At Banya, minimal damage occurred, with several homes and a minaret collapsing. One person in the town was killed. Chimneys and exterior walls were destroyed. Some homes were so badly damaged that they were unsafe for living. In Bansko, one home was destroyed and many other homes suffered damage. Three people died and four were injured in Razlog due to collapsed homes. Virtually every house in the southern part of town was affected. At least 100 homes in Dzumaja were demolished during the mainshock and were already damaged in the foreshock. A mosque, three minarets, the barracks, and a hospital were damaged or destroyed, killing two and leaving four wounded. A smaller extent of damage occurred in the north and eastern parts of Dzumaja. Damage to churches and homes there was quickly repaired.

Southwest of Dzumaja, in the plains, pebbles were thrown off the ground during the earthquake. Extreme degrees of shaking caused the soil to liquefy.
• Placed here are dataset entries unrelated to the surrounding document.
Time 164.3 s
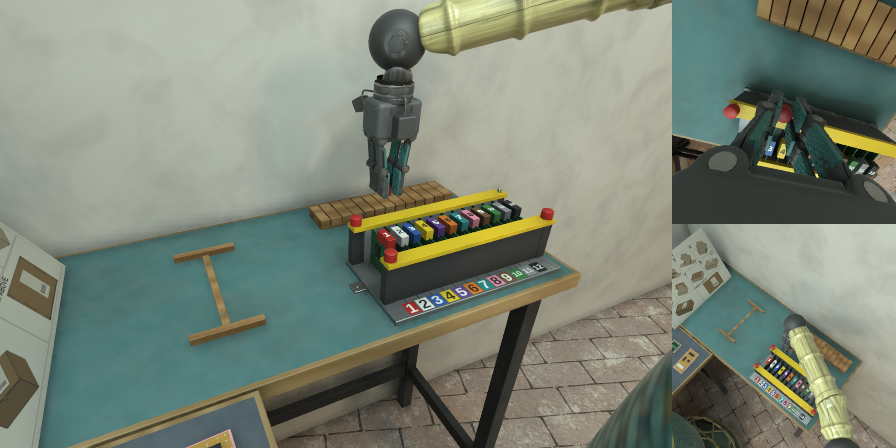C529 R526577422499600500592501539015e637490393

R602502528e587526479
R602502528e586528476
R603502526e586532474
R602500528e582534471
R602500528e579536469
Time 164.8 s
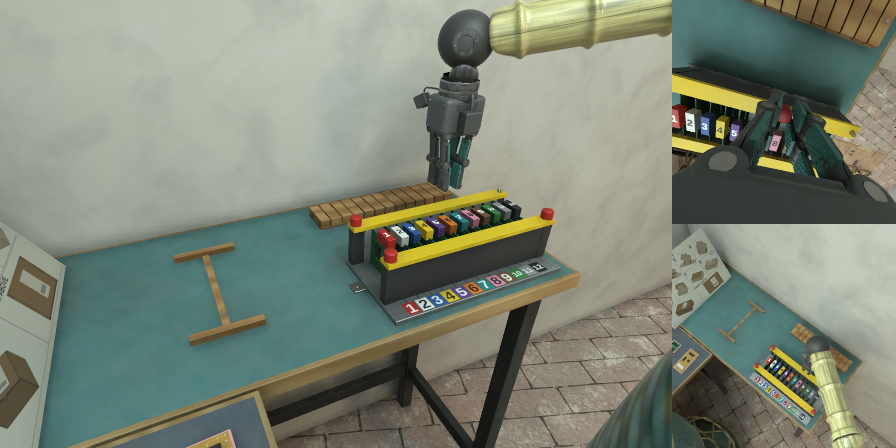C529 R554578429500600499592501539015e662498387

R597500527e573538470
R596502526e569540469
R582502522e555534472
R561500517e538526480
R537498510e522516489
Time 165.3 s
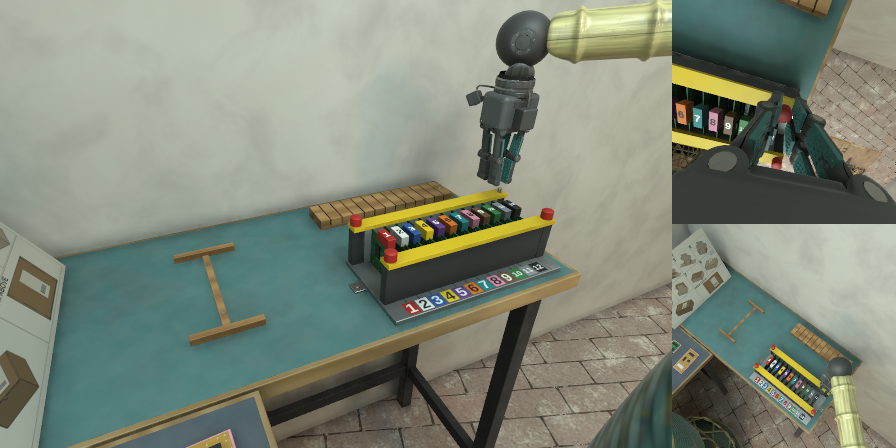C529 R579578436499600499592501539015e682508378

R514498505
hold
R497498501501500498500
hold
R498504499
In Gramadac and Cerovo, the devastation was nearly complete; very few homes remained intact. Despite the destruction, no casualties occurred as residents had left their homes after the foreshock. The village of Izvorite was obliterated; only three of the 200 masonry homes survived. Roads in the town were cracked or partially buried under rubble. The town lost five residents in the event. Significant loss of life was reported in Kocani and Pehcevo, where 14 and 38 deaths were recorded. Ground fissures measuring up to 2 meters wide and landslides occurred.

==Geology==
Near the reported epicenters of the earthquakes are three active seismogenic structures with lengths ranging from 20 km to 35 km. Of the three structures in the region; the Kocani, Bansko, and Krupnik faults, the Krupnik Fault lies entirely within the meizoseismal area in published isoseismal maps. On-site field surveys have identified active fault scarps along the Krupnik Fault as well. The mainshock likely ruptured along the fault which dips 45°, and measures 20-km-long by 15-km-wide, generating a maximum slip of 2 meters. Little is known about the source of the foreshock which due to the absence of surface ruptures.
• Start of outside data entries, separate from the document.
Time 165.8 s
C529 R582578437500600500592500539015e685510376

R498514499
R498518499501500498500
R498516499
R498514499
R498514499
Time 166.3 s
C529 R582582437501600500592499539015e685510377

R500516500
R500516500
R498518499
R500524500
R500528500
The earthquakes were previously assigned magnitudes 7.5 and 7.8 respectively by Beno Gutenberg and Charles Francis Richter, but has since been reassessed to 6.8 and 7.2 in recent years. The mainshock still remains to be one of the largest in Europe. Both the very large foreshock and mainshock were felt over an area of 1.4 million cubic kilometers, in Romania, the Aegean Sea, Turkey, Macedonia, and Serbia.
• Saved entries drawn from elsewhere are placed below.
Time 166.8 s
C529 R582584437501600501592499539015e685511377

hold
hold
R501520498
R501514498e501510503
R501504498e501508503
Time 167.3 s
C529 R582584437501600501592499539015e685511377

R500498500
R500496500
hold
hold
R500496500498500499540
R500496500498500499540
===Kresna earthquake sequence===

| Time (UTC) | Latitude | Longitude | Magnitude (M_{s}) | Remarks |
|---|---|---|---|---|
| 1903-11-25 23:16 | 41.8°N | 23.4°E | 5.0 | Some localized damage. No casualties. |
| 1904-04-04 10:05 | 41.8°N | 22.7°E | 6.9 | Felt X - MMI. |
| 1904-04-04 10:28 | 41.8°N | 23.0°E | 7.2 | Felt XI - MMI. |
| 1904-04-10 08:52 | 41.9°N | 22.8°E | 6.2 | Significant damage and casualties reported. |
| 1904-04-19 08:52 | 41.9°N | 23.1°E | 5.6 | Damage reported. |
| 1905-10-08 07:27 | 41.9°N | 23.2°E | 6.4 | Damage in Dzumaja, Blagoevgrad. |

==Legacy==
There are legends of a water cave which appeared in the Kresna Gorge shortly after the earthquakes. According to the legends, cars, and people fell into the Struma River and were sucked into the cave by the currents and never found. It is said that giant catfishs up to 4 meters long roam the cave.